4. What are sensors, decision-making devices and actuators?

Although our projects are divided into three parts, they actually act as a whole. It is coherent thinking pattern of synthetic biology[5], especially for making devices that should respond to the environmental signals rapidly. The picture below showcases our whole designs and their relationship.

*Sensors:

Our phosphate- and nitrate-sensitive devices are responsible for detection of environmental phosphate and nitrate. Besides, they transform the input signals into ‘readable information’(sRNA transcription rate)for decision-making devices which further analyses and processes information.

*Decision-making devices:

We are using small RNA to build decision-making devices, Comparator and Ratio Sensor, which process two independent inputs into detectable output. This is a model driven design and the experimental results matches with our models. It is also interesting to learn about the steep but intellectual process of our biological design.

*Actuators:

Floating on the water surfaces is the essential condition for engineered E. coli to survive and send out detectable signals (CaseI,II). Fortunately our new bio-brick, a gvp gene cluster, perfectly solve this problem. We can make it as constitutive actuator which is coupled with pLac-ompR to keep cells within water surfaces (CaseII). Besides that, we can also transform it into inducible actuators which give cells buoyancy only after they have made decisions.




Reference:

1. Ho, I.J.H.K.C., Are changes in N:P ratios in coastal waters the key to increased red tide blooms?
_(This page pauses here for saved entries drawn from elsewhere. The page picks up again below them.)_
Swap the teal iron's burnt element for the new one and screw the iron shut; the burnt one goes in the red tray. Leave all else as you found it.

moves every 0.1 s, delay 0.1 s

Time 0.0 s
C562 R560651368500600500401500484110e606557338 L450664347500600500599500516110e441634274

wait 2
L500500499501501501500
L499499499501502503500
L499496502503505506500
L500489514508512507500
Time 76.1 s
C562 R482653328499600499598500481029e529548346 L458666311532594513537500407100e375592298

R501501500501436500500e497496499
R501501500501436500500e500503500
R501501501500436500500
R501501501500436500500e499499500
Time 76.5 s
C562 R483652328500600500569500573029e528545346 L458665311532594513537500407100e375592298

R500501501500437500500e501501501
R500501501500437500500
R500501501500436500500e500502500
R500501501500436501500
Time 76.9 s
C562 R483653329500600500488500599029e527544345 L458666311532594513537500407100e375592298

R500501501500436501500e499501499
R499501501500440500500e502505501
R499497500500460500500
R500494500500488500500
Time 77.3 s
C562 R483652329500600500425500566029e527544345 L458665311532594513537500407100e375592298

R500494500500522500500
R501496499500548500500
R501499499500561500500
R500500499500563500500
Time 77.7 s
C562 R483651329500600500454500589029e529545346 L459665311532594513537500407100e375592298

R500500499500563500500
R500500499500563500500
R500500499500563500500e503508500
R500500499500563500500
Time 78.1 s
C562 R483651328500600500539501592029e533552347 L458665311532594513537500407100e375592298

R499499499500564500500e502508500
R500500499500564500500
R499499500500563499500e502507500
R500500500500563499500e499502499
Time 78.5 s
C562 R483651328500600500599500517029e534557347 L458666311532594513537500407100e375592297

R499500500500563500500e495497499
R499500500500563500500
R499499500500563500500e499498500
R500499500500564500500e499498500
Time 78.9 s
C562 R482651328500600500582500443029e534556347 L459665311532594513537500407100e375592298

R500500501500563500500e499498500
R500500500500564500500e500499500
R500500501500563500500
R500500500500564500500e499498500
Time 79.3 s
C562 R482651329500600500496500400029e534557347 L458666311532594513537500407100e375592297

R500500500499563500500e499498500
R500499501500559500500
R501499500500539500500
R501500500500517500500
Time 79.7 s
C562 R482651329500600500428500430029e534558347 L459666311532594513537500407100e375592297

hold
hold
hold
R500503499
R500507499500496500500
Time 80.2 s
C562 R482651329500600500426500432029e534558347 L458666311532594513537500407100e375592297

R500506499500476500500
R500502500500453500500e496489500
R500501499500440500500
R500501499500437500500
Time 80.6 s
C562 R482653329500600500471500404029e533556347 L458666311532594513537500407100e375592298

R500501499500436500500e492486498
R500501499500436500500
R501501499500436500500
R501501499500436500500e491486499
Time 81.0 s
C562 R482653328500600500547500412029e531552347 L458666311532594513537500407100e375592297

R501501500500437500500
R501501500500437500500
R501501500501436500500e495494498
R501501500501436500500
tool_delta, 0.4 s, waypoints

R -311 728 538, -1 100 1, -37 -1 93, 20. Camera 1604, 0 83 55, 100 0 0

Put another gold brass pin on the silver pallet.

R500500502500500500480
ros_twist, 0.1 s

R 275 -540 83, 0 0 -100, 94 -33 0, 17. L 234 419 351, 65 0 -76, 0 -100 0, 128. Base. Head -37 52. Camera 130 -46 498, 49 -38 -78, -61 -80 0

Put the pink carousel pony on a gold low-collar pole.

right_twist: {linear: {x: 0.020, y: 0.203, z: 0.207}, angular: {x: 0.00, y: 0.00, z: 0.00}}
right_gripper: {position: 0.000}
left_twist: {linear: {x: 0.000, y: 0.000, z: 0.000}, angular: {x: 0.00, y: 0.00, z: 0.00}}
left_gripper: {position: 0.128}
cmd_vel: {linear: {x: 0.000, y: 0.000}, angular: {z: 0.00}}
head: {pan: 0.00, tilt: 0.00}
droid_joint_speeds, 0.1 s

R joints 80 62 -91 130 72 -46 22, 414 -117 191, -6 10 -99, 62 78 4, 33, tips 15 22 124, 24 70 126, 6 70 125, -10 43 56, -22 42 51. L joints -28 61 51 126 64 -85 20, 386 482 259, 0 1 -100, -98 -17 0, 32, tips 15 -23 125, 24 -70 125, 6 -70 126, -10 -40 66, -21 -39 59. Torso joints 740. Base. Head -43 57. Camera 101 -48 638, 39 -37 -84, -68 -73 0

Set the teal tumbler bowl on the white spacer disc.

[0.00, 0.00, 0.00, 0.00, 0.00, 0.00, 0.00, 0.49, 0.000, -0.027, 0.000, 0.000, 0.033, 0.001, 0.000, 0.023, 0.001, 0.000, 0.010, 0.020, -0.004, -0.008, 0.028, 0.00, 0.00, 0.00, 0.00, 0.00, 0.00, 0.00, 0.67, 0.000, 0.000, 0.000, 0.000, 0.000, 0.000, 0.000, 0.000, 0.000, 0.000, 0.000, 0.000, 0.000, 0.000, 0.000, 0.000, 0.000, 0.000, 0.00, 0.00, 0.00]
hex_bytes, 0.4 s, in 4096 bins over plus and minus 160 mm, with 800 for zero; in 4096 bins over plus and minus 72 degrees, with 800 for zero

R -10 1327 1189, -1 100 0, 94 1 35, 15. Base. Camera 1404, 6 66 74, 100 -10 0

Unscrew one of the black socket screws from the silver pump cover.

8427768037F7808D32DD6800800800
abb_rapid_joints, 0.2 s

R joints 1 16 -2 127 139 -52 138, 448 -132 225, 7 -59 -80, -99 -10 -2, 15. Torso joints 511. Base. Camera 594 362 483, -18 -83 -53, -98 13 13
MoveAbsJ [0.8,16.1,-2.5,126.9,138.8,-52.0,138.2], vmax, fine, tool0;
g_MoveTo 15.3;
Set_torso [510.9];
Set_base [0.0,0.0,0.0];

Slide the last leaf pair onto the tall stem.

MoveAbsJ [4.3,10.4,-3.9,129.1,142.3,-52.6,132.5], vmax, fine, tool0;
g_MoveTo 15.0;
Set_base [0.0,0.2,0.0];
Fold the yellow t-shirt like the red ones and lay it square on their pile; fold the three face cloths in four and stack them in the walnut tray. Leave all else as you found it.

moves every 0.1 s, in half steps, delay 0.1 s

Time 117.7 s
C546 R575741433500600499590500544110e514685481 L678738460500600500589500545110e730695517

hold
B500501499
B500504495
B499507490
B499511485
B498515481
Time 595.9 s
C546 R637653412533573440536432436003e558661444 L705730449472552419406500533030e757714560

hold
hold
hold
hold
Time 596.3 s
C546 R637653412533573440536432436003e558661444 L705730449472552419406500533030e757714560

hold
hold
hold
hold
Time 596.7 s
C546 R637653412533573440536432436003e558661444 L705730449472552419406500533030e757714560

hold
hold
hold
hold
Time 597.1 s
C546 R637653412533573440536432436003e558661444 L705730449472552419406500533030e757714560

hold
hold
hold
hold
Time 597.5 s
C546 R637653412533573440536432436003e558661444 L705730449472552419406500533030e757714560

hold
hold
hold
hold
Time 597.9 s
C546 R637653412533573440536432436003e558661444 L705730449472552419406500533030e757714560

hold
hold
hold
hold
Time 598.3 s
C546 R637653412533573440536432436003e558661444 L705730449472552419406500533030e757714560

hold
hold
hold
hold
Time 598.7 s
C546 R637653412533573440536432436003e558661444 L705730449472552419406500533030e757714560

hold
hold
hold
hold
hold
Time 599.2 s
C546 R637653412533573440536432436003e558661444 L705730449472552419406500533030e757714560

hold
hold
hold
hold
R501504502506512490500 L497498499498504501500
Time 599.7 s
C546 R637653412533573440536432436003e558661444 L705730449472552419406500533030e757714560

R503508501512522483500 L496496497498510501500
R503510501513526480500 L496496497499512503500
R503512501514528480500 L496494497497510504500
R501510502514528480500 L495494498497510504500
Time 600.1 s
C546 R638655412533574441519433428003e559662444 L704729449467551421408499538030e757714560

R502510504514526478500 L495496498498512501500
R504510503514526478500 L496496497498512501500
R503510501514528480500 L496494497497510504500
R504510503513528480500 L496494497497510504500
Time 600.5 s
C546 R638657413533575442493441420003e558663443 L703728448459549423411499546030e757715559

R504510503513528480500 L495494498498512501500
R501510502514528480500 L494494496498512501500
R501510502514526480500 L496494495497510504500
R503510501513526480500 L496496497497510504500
Hydrobiologia, 1997. 352(141-147).

2. Gustafsson, B.G., et al., Reconstructing the development of baltic sea eutrophication 1850-2006. Ambio, 2012. 41(6): p. 534-48.

3. Paerl, H.W. and V.J. Paul, Climate change: links to global expansion of harmful cyanobacteria. Water Res, 2012. 46(5): p. 1349-63.

4. Paerl, H.W., et al., Controlling harmful cyanobacterial blooms in a hyper-eutrophic lake (Lake Taihu, China): the need for a dual nutrient (N & P) management strategy. Water Res, 2011. 45(5): p. 1973-83.

5. Voigt, C.A., Genetic parts to program bacteria. Curr Opin Biotechnol, 2006. 17(5): p. 548-57.